We further examine the small-scale track oscillation by plotting the oscillating tracks derived from the four methods. The oscillating track generally contains two types of cyclonic rotations. One is around the mean track and the other is embedded in the first one with a smaller scale. Figure 4 shows an example of the oscillating track during 12–20 h. The four methods all lead to a cyclonic rotation around the mean track. The MVC leads to a relatively smooth cyclonic rotation around the mean track and embedded rotations can be identified: one between 12 h and 14 h and two between 15 h and 17 h (Fig. 4a). The two between 15 h and 17 h can be barely detected. The cyclonic rotation around the mean track can be seen in the MTC (Fig. 4b), but erratic or abrupt changes exist, especially for the embedded rotations. Compared to the MVC, the embedded rotations in the PCC are obviously amplified in magnitude (Fig. 4c). The oscillating track of the PVC is similar to that in the MVC, while the embedded rotations are amplified in magnitude (Fig. 4d) compared to Fig. 4a. Figure 5 shows the oscillations during 48–60 h. While the oscillating track of the MTC contains many abrupt changes, the other three methods lead to the similar oscillating pattern. As shown in Fig. 4, the oscillating track derived from the MVC are the smoothest one. We also examine the small-scale oscillations during other periods, and find that the MVC leads to the smoothest oscillating track relative to the 9-h running mean track.

Fig. 4.

The track oscillations (km) relative to the 9-hour running mean tracks derived from the MVC (a), MTC (b), PCC (c) and PVC (d) at z = 3 km, respectively, during 12–20 h. The numbers by open circles are the hours from 1200 UTC 18 October 2005.

Fig. 5.

The track oscillations (km) relative to the 9-hour running mean tracks derived from the MVC (a), MTC (b), PCC (c) and PVC (d) at z = 3 km, respectively, during 48–60 h. The numbers by filled circles are the hours from 0000 UTC 20 October 2005.

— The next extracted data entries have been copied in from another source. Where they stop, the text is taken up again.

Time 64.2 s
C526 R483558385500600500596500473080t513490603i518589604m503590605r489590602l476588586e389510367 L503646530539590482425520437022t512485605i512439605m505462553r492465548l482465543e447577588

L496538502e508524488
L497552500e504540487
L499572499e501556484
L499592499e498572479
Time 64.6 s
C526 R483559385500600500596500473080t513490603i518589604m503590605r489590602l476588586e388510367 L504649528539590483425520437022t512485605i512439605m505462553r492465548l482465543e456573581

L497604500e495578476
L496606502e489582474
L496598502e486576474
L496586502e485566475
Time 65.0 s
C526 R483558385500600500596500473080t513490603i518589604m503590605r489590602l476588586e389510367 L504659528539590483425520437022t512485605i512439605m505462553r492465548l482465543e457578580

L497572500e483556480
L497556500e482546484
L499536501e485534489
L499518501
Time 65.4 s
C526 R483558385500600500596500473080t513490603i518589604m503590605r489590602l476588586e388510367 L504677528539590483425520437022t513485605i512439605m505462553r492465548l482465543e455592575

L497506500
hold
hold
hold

Why are the embedded oscillations amplified for the PCC? Considering the short period of the embedded oscillation, we examine the 3-km wind, PV, and pressure fields at a 10-minute interval from 15 h 50 min to 16 h 40 min (Fig. 6), in which the locations of the MVC, MTC, PCC, and PVC are also plotted. The embedded rotation corresponds to the one in the northwest quandrant in Fig. 4. We can see that the pressure minimum is obviously shifted to the eyewall that is indicated by the strong cyclonic winds and strong positive PV anomalies. The center of the pressure minimum rotates cyclonically with a period of about 50 minutes. This suggests that the amplified oscillation is associated with the cyclonic rotation of the pressure minimum.

Fig. 6.

The wind (vectors, m s−1), PV (shading, PVU) and pressure fields (contour, hPa) at z = 3 km during 1550 UTC and 1640 UTC 18 October 2005. The filled star, circle, triangle and square denote the location of MVC, MTC, PCC and PVC, respectively.

Careful examination of Fig. 6 indicates that the rotation of the pressure minimum is accompanied by the strong positive PV anomaly that is pooled into the eye region. Zhang et al. (2011) also showed the generation of subvortices inside a major vortex during the initial spin-up period. In a barotropic framework, Schubert et al. (1999) found that barotropic instability made the vorticity of the eyewall region be pooled into the eye region and suggested that the observed polygonal eyewalls or mesovortices may be due to vorticity mixing. Kossin and Schubert (2001) further found that the vorticity mixing can significantly decrease the pressure in the eye region. Moreover, Stern and Zhang (2013) confirmed that the eddy advection of potential temperature dominated by the wavenumber-1 component can lead to the mid-level warming in the eye, which can lower the low-level pressure. Although further in-depth investigation is needed, Fig. 6 suggests that the pressure minimum is associated with the PV mixing in the eye region, which makes the pressure minimum closer to the eyewall and amplifies the embedded oscillation of the PCC in magnitude.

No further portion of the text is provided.